Wong Ivy H M, Chen Zhenghui, Shi Lulin, Lo Claudia T K, Kang Lei, Dai Weixing, Wong Terence T W
Translational and Advanced Bioimaging Laboratory, Department of Chemical and Biological Engineering, Hong Kong University of Science and Technology, Hong Kong, China.
Biomed Opt Express. 2024 Mar 6;15(4):2187-2201. doi: 10.1364/BOE.515018. eCollection 2024 Apr 1.
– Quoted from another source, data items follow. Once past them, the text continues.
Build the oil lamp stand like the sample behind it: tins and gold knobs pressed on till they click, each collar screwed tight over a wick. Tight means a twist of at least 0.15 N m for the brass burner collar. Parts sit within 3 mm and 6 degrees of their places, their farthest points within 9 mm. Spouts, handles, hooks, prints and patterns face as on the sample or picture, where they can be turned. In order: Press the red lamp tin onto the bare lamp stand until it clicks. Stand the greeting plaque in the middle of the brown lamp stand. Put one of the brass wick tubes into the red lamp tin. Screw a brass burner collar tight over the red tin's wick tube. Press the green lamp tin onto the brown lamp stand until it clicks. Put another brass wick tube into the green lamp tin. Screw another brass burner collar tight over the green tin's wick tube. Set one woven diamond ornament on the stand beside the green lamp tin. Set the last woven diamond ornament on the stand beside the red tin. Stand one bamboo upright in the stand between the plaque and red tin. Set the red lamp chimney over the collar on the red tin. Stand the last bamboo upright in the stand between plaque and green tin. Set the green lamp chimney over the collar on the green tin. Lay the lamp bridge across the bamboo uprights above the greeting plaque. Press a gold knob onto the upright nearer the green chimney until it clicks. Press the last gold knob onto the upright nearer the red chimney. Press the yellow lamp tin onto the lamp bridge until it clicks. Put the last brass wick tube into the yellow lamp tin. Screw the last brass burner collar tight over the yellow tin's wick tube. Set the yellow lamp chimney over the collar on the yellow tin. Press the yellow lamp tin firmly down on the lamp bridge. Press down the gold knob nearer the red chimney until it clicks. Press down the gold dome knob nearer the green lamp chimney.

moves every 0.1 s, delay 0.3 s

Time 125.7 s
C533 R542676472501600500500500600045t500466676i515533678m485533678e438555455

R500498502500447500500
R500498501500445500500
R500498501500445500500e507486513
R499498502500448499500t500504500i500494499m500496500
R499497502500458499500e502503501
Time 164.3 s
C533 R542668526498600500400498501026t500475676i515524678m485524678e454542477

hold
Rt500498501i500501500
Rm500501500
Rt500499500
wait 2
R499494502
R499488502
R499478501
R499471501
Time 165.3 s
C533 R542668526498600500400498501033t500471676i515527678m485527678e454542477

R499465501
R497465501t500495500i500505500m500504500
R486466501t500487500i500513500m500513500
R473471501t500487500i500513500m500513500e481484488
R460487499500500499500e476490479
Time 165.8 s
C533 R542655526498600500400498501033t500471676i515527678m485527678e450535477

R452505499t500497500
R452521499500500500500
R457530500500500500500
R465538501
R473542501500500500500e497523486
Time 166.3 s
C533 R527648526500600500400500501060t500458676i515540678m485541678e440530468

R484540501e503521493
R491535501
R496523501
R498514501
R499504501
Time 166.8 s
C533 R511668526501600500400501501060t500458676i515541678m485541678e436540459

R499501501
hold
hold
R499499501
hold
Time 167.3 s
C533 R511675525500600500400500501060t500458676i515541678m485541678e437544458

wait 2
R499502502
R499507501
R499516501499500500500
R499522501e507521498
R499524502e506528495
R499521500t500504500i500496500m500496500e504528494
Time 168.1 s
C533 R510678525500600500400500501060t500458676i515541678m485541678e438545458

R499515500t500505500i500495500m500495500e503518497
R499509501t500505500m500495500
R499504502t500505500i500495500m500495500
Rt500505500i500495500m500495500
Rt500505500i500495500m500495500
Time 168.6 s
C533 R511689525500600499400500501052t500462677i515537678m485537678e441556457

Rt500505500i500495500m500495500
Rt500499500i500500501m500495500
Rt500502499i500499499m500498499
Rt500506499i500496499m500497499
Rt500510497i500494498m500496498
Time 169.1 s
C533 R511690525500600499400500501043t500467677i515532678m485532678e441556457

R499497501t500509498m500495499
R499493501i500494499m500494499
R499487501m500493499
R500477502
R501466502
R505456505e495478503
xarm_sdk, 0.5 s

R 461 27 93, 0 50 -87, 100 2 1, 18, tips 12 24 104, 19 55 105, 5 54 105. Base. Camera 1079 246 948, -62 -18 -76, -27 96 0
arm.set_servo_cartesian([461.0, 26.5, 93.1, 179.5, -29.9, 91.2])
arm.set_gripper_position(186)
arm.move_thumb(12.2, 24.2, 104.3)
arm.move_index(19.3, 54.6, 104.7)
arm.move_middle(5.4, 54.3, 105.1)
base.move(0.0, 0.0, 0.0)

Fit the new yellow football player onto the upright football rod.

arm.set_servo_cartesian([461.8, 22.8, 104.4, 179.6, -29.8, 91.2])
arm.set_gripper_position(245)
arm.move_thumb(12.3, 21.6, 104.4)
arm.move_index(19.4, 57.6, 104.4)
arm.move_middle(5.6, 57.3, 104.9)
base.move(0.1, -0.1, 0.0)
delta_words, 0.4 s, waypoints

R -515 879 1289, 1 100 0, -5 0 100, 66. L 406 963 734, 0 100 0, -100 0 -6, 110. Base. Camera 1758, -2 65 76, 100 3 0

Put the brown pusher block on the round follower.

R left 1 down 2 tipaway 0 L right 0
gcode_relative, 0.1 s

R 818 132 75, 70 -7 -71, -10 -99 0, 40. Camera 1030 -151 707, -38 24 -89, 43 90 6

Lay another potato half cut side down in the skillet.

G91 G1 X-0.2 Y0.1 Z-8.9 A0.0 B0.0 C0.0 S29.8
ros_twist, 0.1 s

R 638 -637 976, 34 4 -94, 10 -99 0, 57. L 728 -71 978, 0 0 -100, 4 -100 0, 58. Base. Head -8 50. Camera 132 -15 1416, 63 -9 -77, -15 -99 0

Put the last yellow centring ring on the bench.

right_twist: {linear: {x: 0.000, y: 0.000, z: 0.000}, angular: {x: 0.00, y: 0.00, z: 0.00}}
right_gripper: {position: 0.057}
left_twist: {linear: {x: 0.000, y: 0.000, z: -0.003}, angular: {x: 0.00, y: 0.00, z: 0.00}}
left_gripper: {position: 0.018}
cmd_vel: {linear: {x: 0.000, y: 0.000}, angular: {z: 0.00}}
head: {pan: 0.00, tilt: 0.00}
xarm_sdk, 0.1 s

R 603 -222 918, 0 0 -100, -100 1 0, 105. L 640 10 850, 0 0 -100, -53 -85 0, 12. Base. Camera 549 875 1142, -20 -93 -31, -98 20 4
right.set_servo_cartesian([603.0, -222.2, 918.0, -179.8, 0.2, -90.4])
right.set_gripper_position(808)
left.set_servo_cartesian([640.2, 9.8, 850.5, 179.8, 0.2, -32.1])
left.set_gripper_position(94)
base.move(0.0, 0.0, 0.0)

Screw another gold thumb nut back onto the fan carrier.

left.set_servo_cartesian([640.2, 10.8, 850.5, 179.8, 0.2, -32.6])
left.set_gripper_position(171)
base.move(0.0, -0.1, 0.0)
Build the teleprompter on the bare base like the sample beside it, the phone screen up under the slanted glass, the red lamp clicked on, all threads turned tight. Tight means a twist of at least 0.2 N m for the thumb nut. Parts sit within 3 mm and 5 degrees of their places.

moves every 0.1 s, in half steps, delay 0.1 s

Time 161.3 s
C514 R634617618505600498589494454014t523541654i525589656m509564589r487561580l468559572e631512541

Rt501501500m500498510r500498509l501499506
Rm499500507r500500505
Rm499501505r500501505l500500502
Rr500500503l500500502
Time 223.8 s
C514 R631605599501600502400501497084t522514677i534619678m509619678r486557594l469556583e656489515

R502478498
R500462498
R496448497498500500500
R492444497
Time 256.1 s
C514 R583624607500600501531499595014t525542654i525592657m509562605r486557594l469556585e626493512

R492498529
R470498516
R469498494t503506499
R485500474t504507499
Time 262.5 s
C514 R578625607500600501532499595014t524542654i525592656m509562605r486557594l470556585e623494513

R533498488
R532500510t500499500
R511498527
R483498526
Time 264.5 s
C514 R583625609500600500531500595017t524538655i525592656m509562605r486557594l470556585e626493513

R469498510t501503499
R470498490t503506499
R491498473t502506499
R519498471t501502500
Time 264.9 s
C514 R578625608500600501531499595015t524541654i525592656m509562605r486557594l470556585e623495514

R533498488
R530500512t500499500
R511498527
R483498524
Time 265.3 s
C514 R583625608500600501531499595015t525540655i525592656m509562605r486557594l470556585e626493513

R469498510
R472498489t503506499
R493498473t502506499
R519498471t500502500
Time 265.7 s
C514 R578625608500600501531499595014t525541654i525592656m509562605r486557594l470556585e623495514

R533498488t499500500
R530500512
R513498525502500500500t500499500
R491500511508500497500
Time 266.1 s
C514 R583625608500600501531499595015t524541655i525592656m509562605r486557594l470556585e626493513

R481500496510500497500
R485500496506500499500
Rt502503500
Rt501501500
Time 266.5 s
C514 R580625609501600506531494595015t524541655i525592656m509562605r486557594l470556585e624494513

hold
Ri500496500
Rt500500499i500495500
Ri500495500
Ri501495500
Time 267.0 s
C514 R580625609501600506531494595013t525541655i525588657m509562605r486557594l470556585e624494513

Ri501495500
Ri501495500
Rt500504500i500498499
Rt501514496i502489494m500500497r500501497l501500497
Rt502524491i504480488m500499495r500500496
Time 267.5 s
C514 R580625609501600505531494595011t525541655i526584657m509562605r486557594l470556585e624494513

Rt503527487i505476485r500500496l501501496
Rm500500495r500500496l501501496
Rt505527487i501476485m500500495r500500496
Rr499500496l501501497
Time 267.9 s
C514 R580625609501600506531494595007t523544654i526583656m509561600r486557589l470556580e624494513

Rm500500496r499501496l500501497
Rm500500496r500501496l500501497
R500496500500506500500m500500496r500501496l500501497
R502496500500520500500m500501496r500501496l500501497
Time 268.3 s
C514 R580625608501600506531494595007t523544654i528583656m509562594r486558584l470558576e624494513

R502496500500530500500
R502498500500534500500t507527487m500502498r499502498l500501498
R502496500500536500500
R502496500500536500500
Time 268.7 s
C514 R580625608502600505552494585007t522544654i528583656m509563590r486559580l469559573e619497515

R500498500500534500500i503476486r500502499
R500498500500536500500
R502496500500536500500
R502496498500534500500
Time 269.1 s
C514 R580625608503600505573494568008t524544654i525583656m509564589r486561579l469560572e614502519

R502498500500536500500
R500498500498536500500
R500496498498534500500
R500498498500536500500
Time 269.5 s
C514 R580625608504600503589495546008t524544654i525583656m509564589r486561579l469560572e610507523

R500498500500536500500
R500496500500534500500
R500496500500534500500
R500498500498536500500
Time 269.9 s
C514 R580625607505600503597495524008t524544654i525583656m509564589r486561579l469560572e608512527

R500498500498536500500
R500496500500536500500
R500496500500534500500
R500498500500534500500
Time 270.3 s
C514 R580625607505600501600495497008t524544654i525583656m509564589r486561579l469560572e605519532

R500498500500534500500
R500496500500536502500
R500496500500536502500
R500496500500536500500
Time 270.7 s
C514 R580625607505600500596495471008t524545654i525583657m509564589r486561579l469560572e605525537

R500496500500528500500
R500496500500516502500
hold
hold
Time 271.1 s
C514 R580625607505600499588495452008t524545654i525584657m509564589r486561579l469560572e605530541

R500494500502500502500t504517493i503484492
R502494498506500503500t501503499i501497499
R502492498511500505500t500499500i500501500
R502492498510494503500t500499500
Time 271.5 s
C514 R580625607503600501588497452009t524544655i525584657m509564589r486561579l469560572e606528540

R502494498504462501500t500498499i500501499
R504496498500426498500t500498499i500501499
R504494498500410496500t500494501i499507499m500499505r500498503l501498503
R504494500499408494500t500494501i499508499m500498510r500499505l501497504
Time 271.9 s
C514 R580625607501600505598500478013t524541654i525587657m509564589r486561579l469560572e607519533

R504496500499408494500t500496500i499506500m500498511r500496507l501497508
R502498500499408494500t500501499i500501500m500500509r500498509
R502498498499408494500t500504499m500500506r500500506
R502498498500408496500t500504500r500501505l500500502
Slide-free imaging techniques have shown great promise in improving the histological workflow. For example, computational high-throughput autofluorescence microscopy by pattern illumination (CHAMP) has achieved high resolution with a long depth of field, which, however, requires a costly ultraviolet laser. Here, simply using a low-cost light-emitting diode (LED), we propose a deep learning-assisted framework of enhanced widefield microscopy, termed EW-LED, to generate results similar to CHAMP (the learning target). Comparing EW-LED and CHAMP, EW-LED reduces the cost by 85×, shortening the image acquisition time and computation time by 36× and 17×, respectively. This framework can be applied to other imaging modalities, enhancing widefield images for better virtual histology.
无玻片成像技术在改进组织学工作流程方面显示出了巨大的前景。例如,通过图案照明的计算高通量自发荧光显微镜(CHAMP)实现了高分辨率和长景深,然而,这需要昂贵的紫外激光。在此,我们仅使用低成本的发光二极管(LED),提出了一种深度学习辅助的增强型宽场显微镜框架,称为EW-LED,以生成与CHAMP(学习目标)相似的结果。将EW-LED与CHAMP进行比较,EW-LED将成本降低了85倍,图像采集时间和计算时间分别缩短了36倍和17倍。该框架可应用于其他成像模式,增强宽场图像以实现更好的虚拟组织学。